事情を理解していない妖霧だったが、三人をぎろりとにらむ。

三人の男女は、それでも笑顔を崩さない……わざとあおってくるような雰囲気が鼻につく。


「承知いたしました。今日のところは失礼いたします……どうぞこれからも、よろしくお願いいたします」


あかりに押し出されるようにして、三人の職員は退散した。

扉をほとんど強引に閉めると、あかりはため息交じりにつぶやいた。


「……ごめんね。

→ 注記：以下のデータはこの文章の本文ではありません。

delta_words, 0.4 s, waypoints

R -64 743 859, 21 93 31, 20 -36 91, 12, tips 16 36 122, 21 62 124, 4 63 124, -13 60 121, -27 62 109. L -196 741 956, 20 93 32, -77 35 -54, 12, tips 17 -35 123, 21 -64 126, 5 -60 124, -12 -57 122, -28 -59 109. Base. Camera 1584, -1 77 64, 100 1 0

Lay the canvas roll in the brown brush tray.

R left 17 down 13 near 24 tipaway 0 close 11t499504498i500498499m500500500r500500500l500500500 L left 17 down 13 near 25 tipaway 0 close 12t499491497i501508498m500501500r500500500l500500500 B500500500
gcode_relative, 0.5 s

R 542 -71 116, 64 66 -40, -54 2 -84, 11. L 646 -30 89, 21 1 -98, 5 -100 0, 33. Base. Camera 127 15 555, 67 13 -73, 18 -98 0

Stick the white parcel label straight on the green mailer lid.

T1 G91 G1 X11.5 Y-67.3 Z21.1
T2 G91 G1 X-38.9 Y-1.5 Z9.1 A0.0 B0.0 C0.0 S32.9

ちょっと嫌なやつらで」


「あいつらは? ウォーターフロント、とか名乗ってたが」


妖霧の問いに、彼女は首を横に振りながら答えた。


「ウォーターフロントは、マナ使いの更生プログラムの一つ。

簡単に言えば、……バランティアの都市開発と、マナの研究事業を柱にしてるんだ」


なるほど……マナリーグや地団駄団と同じような、プログラムの一つというわけだ。


「しかしそんな連中が、何で立ち退き要求してくるんだ?」


「最近この布袋エリアに、巨大なマナ実験施設を開発するって話が持ち上がっててね。元々他のマナ使いからしたら、このエリアは治安が悪いし、都市開発の話は仕方ないと思う。

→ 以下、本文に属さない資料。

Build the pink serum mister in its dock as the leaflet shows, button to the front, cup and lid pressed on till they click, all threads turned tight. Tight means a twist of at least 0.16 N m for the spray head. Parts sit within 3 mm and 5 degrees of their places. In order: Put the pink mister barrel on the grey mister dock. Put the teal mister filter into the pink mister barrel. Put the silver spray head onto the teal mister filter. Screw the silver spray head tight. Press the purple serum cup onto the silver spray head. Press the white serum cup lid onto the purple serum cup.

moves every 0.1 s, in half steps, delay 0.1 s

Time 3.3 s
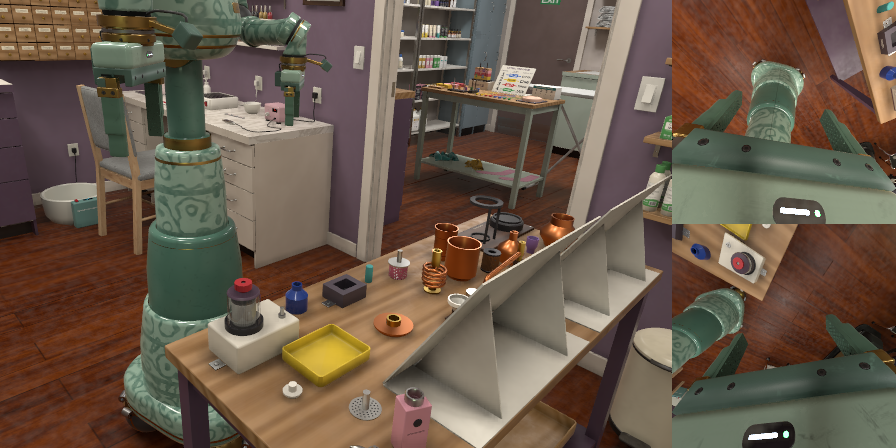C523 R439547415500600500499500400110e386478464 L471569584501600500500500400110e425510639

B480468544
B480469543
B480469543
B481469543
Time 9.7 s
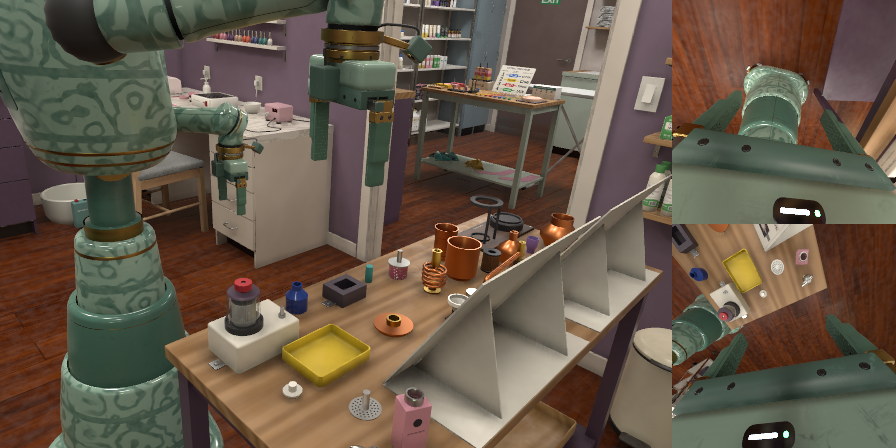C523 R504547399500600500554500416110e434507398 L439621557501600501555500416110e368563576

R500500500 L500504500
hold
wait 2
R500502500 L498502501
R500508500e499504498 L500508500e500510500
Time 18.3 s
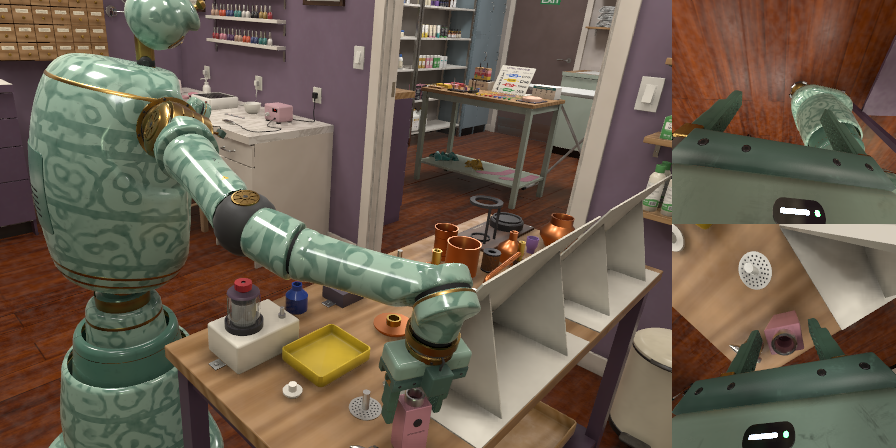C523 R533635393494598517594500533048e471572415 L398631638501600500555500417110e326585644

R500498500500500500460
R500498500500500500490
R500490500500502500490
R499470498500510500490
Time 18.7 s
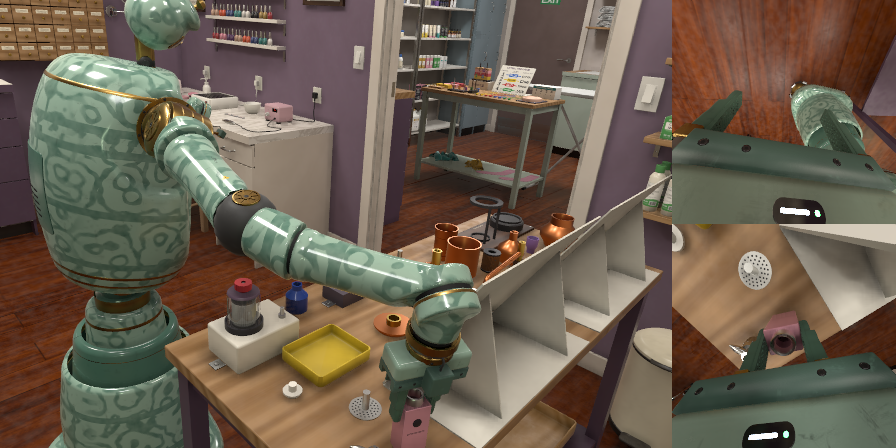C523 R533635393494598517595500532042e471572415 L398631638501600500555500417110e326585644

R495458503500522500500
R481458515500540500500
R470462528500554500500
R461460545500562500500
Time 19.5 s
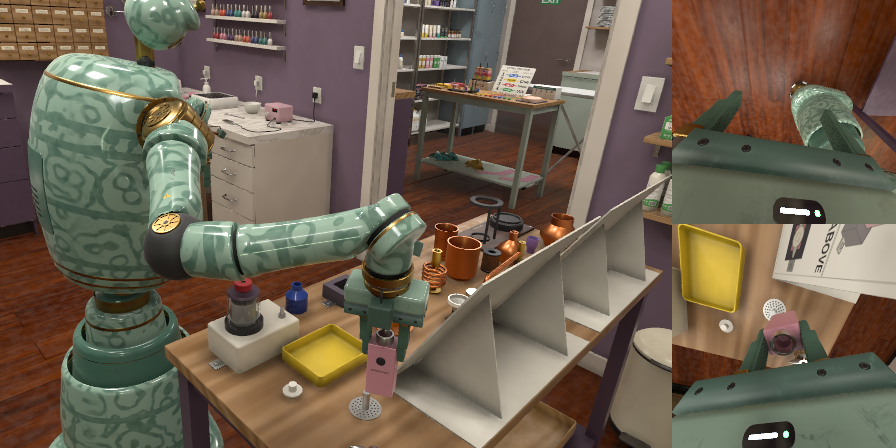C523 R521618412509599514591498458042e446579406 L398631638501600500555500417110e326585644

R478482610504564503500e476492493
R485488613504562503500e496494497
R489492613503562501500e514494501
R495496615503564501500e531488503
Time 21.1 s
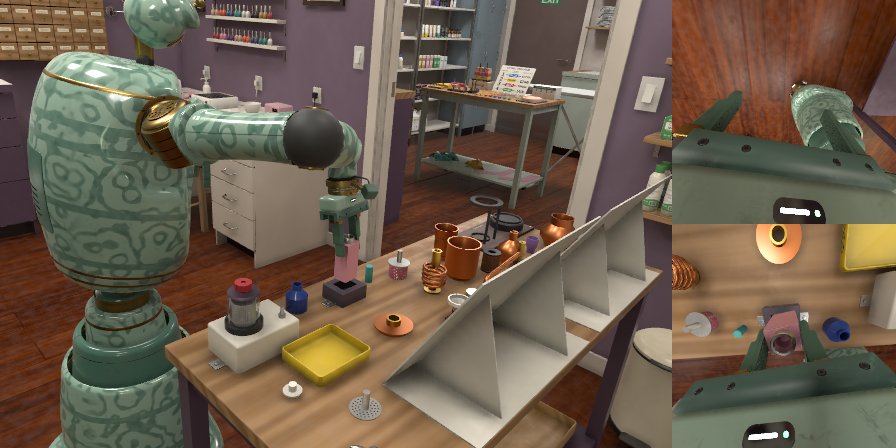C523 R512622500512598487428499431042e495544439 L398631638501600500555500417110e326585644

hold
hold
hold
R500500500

でもあたしたち住民の意向は、一切聞き入れられてないんだ」


「なるほど。どうにも――まだおれの知らない、事情があるらしいな」


妖霧は両腕を組んで、彼女に尋ねた。


「それで? 今あいつらの言っていた、清流院ってのは誰だ?」


「うーん……昔、あたしの親友だった子の名前」


あかりは窓の外を見るように目線を遠ざけた。

ピンク髪がわずかに揺れる。


「あたし、探偵事務所、ここに作ったのも理由があってね。

あたしさ、児童保護施設の出身なんだけど……そこで、結構ひどい目に遭ったんだ。

マナ使いとして能力が開花して、あいつらに追い出された時……居場所を求めて、ここに流れ着いたんだ」


ゆっくり語り始めるあかりの声には、少しだけ震えがあった。


「それでいろいろあって、今この廃墟にたどり着いた。それでね、ここを事務所にすることにしたんだ。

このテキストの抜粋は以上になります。